El objetivo declarado es financiar una inversión masiva en infraestructura de inteligencia artificial. La empresa ya había anunciado un capex previsto de 75.000 millones de dólares para 2026, pero esta inyección de capital adicional eleva su capacidad inversora a un nivel sin precedentes. Google Cloud necesita centros de datos propios con chips especializados, y la carrera con Microsoft —que ha integrado la IA de OpenAI en todo su ecosistema— no da tregua.

Setenta y cinco mil millones no eran suficientes, al parecer.

La demanda de los inversores ha sido fuerte, según fuentes cercanas a la operación, y la colocación se ha cerrado en apenas 48 horas. Eso indica que el mercado respalda la estrategia de Alphabet, pese a las dudas sobre la rentabilidad a corto plazo de la IA.

Berkshire Hathaway entra en la partida de la IA

La participación de Berkshire Hathaway con 10.000 millones de dólares es quizás el dato más llamativo de la operación. Warren Buffett, conocido por su aversión a las burbujas tecnológicas, no había apostado fuerte por la inteligencia artificial hasta ahora. Hace apenas un año, el Oráculo de Omaha declaró que no entendía bien el sector y prefería mantenerse al margen.

Sin embargo, esta inversión masiva en Alphabet —ya era uno de sus principales accionistas— sugiere un cambio de postura. No es una participación cualquiera: con esos 10.000 millones, Berkshire se convierte en un socio estratégico que respalda la hoja de ruta de la compañía. Algunos analistas interpretan el movimiento como una forma de diversificar el riesgo: Alphabet es un conglomerado con negocios maduros y recurrentes, desde la publicidad digital hasta YouTube y la nube, lo que amortigua la apuesta por la IA.

Buffett no invierte en lo que no entiende, pero sí confía en que Alphabet tiene músculo suficiente para rentabilizar cualquier apuesta, incluso la de la inteligencia artificial.

El holding de Buffett ya ha demostrado que puede ganar dinero en sectores que no domina técnicamente, siempre que encuentre un vehículo de inversión sólido. Y Alphabet, con una capitalización de más de 2 billones de dólares, encaja en ese perfil.

Análisis: ¿por qué Alphabet necesita 80.000 millones de dólares ahora?

La decisión de Alphabet no es improvisada. El gasto en infraestructura de IA se ha disparado en los últimos tres años y no da señales de desaceleración. Microsoft ya ha comprometido más de 50.000 millones de dólares en centros de datos para OpenAI, mientras que Amazon y Meta también están ampliando su capacidad. En este tablero, quedarse corto equivale a perder la carrera por la nube corporativa y los modelos de lenguaje de última generación.

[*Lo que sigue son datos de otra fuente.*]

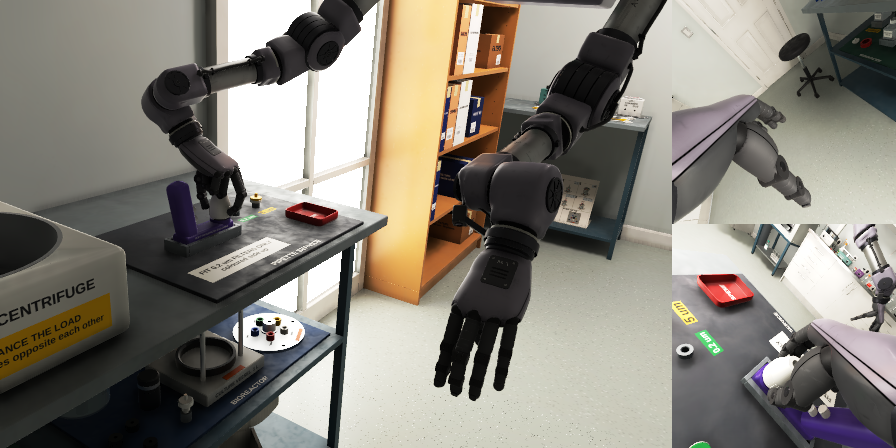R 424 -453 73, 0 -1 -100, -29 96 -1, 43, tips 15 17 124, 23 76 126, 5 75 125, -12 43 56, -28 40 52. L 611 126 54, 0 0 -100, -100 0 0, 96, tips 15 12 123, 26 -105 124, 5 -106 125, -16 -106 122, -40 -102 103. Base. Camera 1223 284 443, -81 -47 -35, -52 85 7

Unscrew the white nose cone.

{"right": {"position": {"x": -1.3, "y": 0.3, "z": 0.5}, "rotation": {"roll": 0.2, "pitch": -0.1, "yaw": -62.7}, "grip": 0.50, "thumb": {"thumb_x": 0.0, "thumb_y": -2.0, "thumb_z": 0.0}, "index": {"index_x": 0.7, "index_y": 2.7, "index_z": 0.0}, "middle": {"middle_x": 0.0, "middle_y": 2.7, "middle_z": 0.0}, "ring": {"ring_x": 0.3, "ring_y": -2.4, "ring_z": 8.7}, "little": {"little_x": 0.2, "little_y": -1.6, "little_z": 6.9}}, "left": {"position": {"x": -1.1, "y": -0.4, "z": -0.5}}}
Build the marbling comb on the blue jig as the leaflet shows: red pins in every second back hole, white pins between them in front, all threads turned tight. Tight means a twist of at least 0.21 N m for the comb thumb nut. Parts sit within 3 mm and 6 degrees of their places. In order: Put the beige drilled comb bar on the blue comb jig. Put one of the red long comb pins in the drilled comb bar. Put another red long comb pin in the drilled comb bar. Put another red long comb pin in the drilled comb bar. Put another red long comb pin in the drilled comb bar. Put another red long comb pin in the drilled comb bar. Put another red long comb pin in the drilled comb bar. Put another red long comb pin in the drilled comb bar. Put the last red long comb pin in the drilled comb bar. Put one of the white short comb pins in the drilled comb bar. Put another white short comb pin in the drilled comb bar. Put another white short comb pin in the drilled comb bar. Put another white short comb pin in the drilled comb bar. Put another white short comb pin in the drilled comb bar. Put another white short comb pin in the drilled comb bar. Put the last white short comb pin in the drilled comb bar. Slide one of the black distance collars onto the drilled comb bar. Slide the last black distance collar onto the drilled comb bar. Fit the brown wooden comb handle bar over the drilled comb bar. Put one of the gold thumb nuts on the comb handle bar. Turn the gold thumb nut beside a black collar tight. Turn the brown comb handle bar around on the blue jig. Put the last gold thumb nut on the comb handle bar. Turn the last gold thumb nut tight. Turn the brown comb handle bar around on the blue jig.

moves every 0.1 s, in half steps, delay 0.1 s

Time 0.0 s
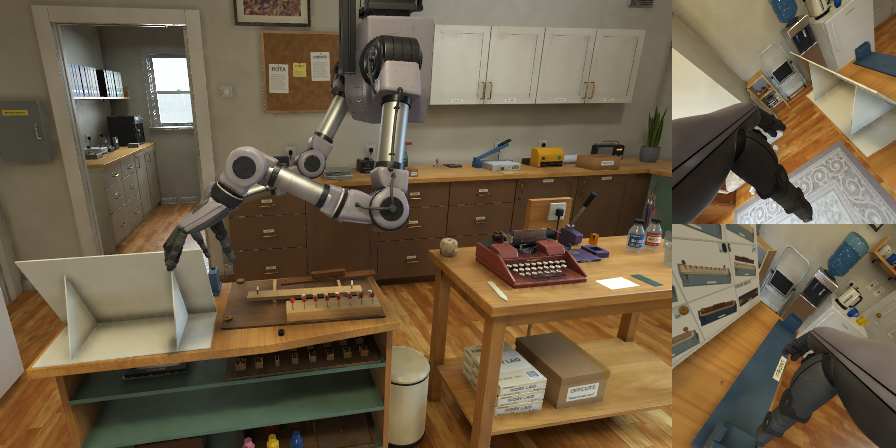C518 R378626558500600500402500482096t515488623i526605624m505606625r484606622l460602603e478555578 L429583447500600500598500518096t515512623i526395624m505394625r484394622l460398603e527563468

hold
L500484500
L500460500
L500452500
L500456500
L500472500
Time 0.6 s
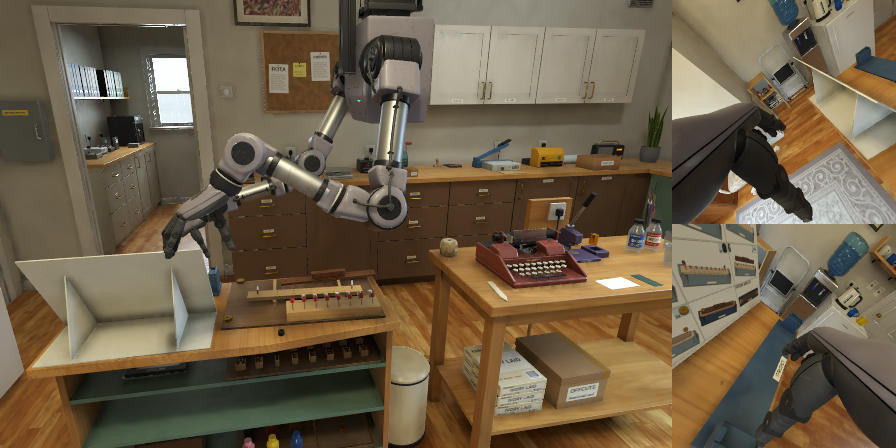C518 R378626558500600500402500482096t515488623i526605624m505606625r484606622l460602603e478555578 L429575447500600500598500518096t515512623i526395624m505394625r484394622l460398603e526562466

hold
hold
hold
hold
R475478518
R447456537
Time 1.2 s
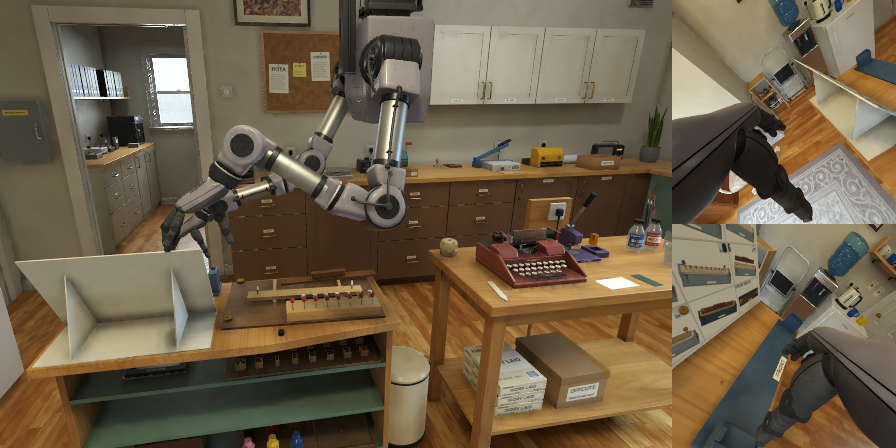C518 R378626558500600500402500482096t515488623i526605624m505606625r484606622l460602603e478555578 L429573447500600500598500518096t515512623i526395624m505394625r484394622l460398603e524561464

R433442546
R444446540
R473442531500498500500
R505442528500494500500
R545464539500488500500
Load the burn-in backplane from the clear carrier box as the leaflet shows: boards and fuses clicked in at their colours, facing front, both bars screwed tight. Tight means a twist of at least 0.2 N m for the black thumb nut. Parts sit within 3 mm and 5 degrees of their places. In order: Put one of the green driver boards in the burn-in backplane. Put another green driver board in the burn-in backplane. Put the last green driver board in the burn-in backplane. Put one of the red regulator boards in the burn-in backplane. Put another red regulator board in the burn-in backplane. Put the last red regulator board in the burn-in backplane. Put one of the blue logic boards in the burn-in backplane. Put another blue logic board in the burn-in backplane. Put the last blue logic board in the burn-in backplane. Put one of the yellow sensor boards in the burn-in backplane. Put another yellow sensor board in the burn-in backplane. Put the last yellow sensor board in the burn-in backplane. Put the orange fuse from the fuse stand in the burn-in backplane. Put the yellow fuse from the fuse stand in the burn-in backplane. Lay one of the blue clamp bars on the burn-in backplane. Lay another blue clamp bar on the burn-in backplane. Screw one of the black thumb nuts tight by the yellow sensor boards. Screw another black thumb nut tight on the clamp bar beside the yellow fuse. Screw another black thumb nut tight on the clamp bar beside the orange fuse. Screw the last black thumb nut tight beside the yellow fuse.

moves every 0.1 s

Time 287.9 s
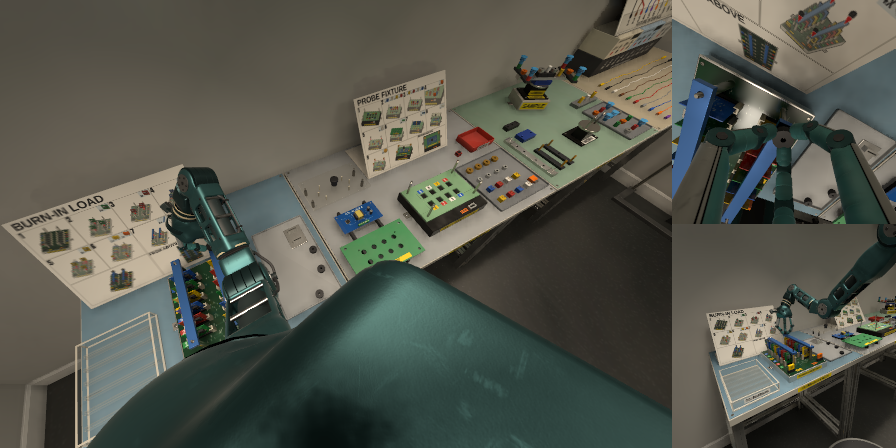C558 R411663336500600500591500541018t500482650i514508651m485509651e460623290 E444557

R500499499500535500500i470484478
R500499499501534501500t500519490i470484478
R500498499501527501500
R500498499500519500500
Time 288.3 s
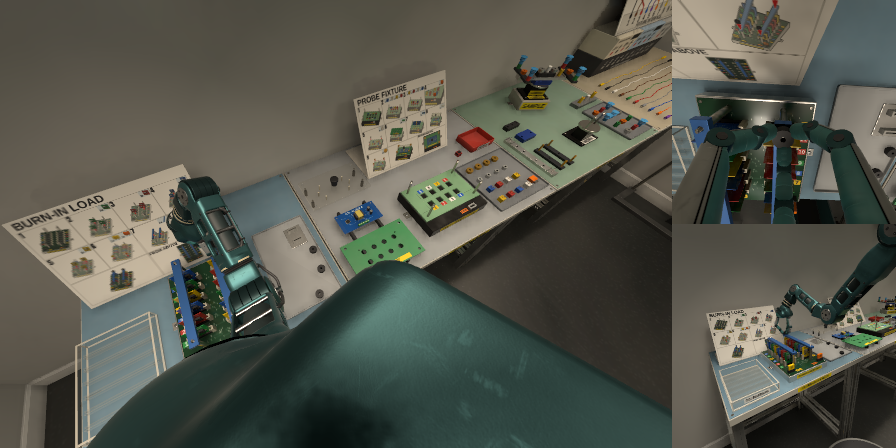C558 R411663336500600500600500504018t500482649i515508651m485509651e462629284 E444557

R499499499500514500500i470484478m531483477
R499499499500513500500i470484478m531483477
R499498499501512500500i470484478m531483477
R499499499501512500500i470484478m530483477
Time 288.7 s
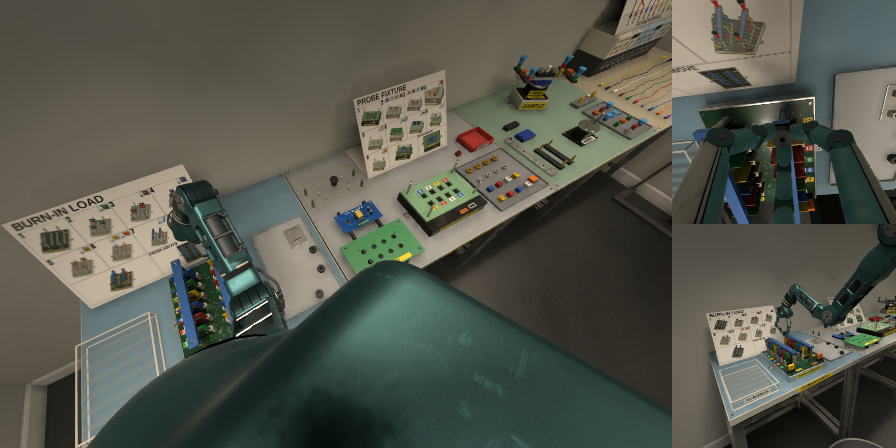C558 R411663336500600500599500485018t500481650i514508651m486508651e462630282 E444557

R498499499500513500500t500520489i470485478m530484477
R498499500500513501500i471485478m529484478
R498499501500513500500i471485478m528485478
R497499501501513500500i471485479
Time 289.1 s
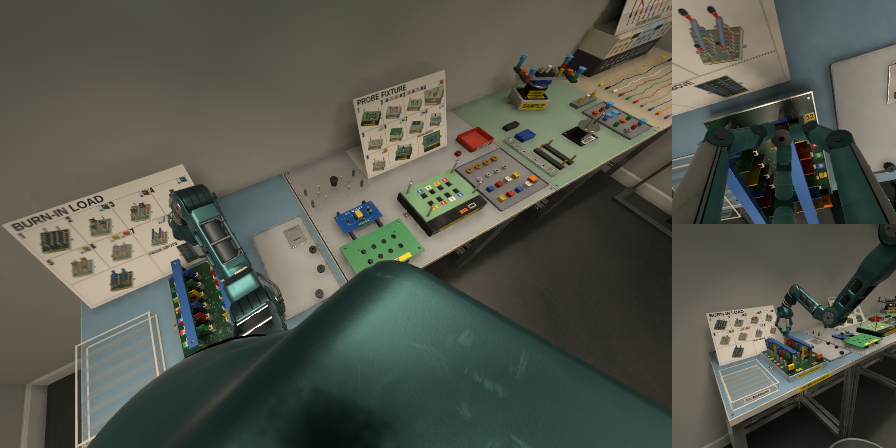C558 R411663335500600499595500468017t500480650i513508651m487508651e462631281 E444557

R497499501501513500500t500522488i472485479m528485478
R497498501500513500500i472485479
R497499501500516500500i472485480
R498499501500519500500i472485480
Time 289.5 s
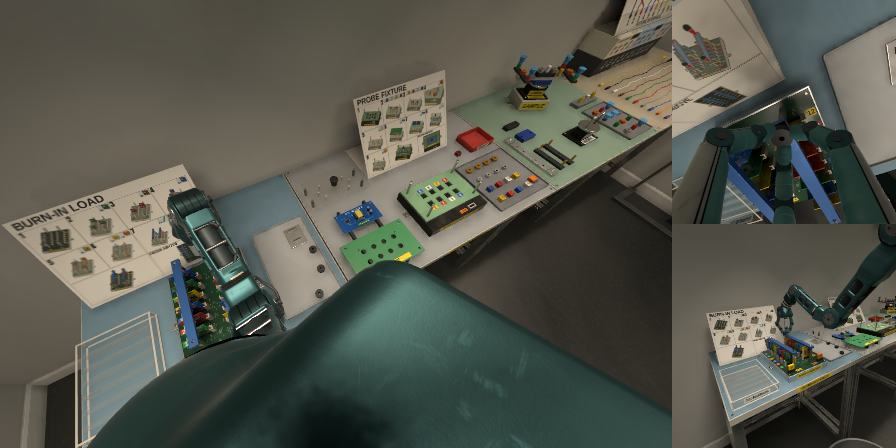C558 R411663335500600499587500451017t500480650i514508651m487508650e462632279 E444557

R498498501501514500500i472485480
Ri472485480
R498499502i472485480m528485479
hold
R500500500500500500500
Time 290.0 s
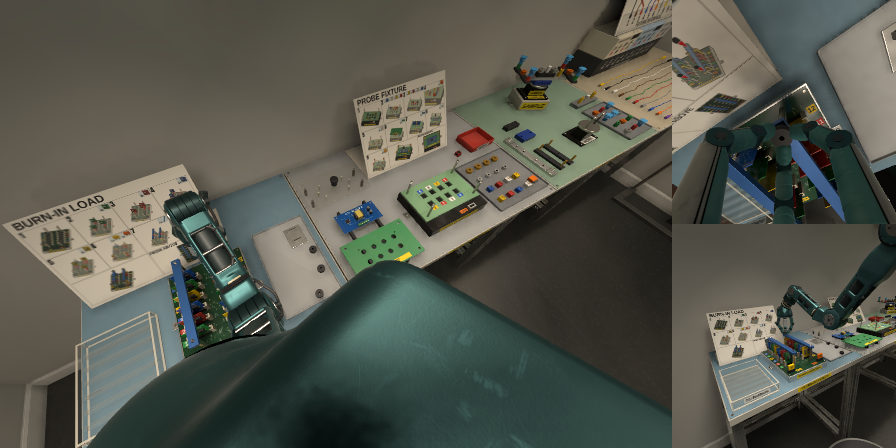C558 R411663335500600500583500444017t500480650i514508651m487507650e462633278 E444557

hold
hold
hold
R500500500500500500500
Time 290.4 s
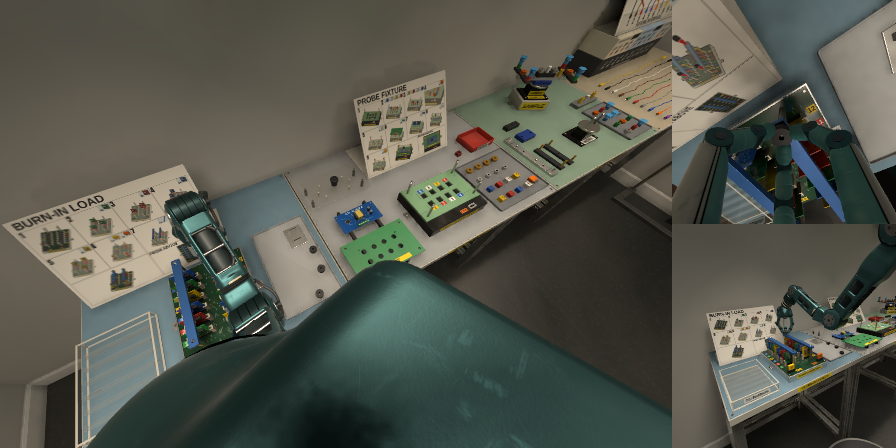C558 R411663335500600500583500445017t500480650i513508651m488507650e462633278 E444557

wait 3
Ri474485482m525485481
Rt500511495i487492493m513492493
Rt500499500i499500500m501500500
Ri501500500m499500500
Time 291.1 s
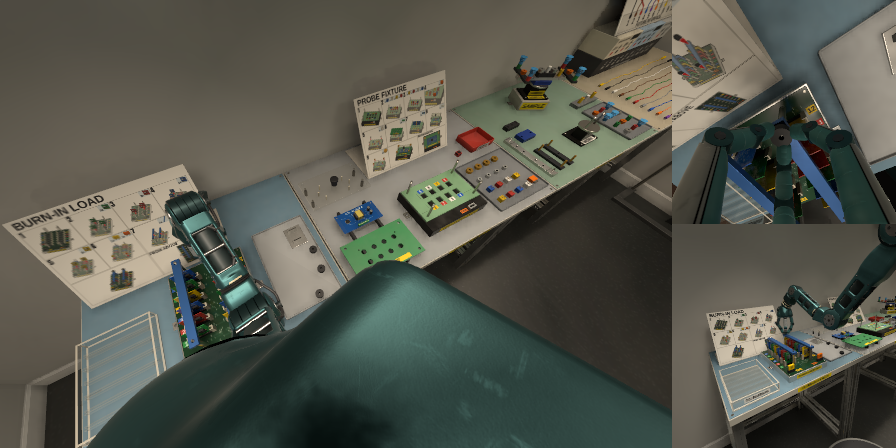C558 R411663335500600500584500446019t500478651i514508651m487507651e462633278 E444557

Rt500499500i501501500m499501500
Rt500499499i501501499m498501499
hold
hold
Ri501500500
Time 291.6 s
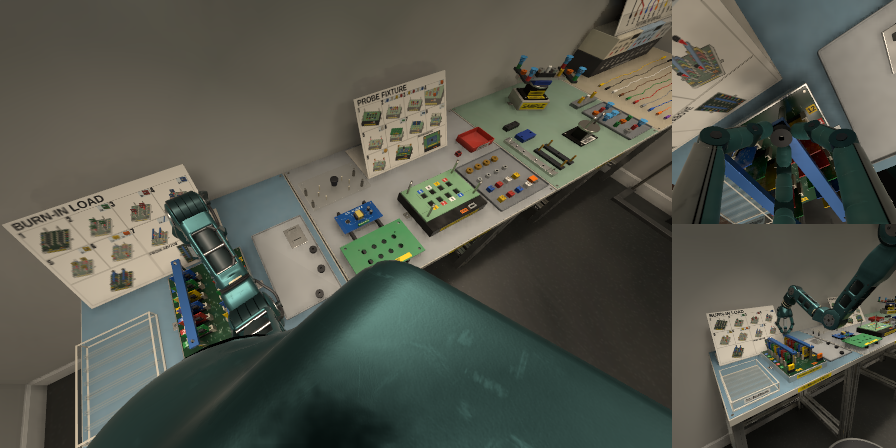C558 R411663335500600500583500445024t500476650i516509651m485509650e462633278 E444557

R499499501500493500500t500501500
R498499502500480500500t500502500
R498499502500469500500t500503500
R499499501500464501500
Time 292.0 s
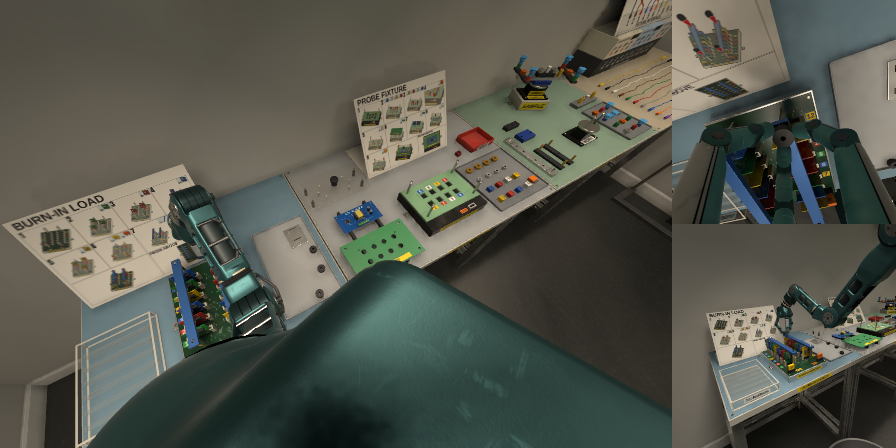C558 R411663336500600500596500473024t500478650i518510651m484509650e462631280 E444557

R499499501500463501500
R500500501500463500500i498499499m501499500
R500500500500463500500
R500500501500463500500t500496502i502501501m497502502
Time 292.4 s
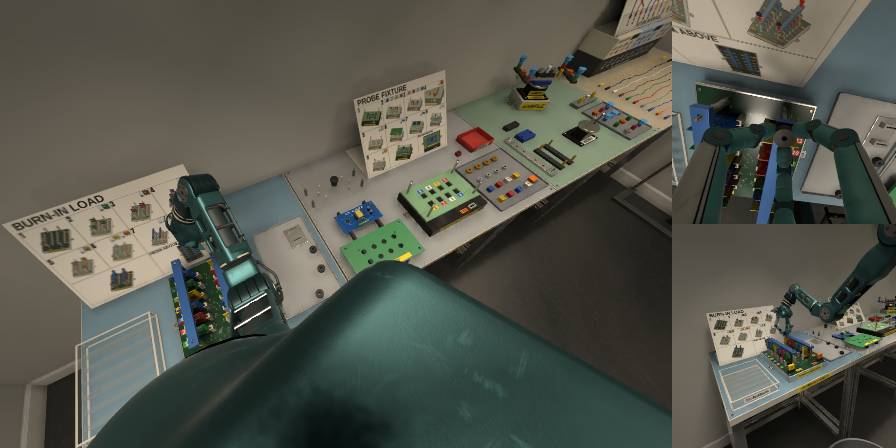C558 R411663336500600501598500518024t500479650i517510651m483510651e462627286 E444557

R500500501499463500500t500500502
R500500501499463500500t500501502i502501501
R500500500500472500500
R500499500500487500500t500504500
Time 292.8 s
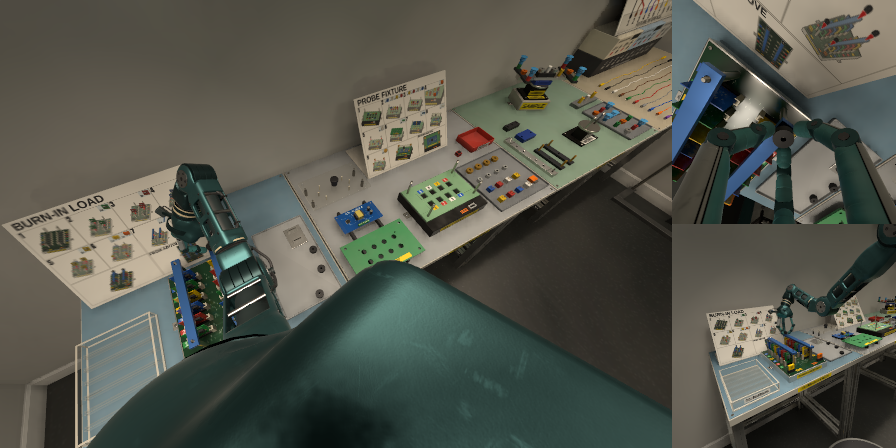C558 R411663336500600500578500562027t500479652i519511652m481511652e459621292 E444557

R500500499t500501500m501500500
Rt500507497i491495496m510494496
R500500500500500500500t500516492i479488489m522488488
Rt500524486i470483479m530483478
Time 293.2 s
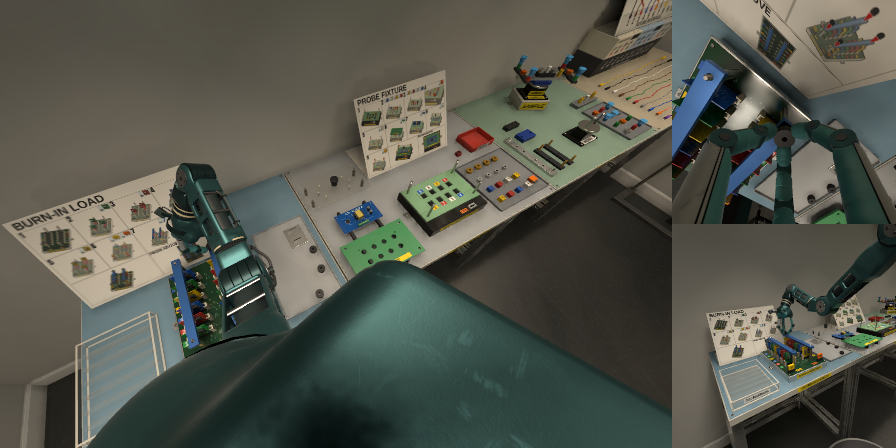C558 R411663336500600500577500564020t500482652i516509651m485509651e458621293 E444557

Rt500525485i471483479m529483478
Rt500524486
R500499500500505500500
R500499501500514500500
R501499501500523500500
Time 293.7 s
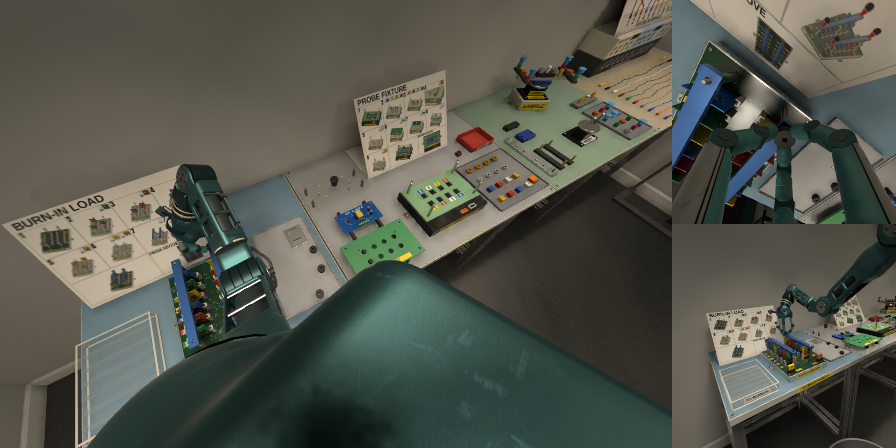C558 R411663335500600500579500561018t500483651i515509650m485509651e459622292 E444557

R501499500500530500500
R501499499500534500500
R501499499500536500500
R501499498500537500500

La ampliación de capital busca precisamente evitar ese escenario. Pero no está exenta de riesgos: la emisión de nuevas acciones diluirá a los accionistas actuales y ejercerá presión sobre el beneficio por acción. Alphabet confía en que la rentabilidad futura de la IA compense ese coste, aunque los plazos son inciertos. De hecho, el retorno de estas inversiones masivas en IA sigue siendo una de las grandes incógnitas del sector.

En todo caso, la participación de Berkshire Hathaway añade un sello de confianza poco habitual. Buffett no es amigo de las modas ni de las burbujas, y si ha puesto 10.000 millones sobre la mesa es porque ve en Alphabet una apuesta sólida, no un experimento. Queda por ver si el resto del mercado comparte esa visión a largo plazo.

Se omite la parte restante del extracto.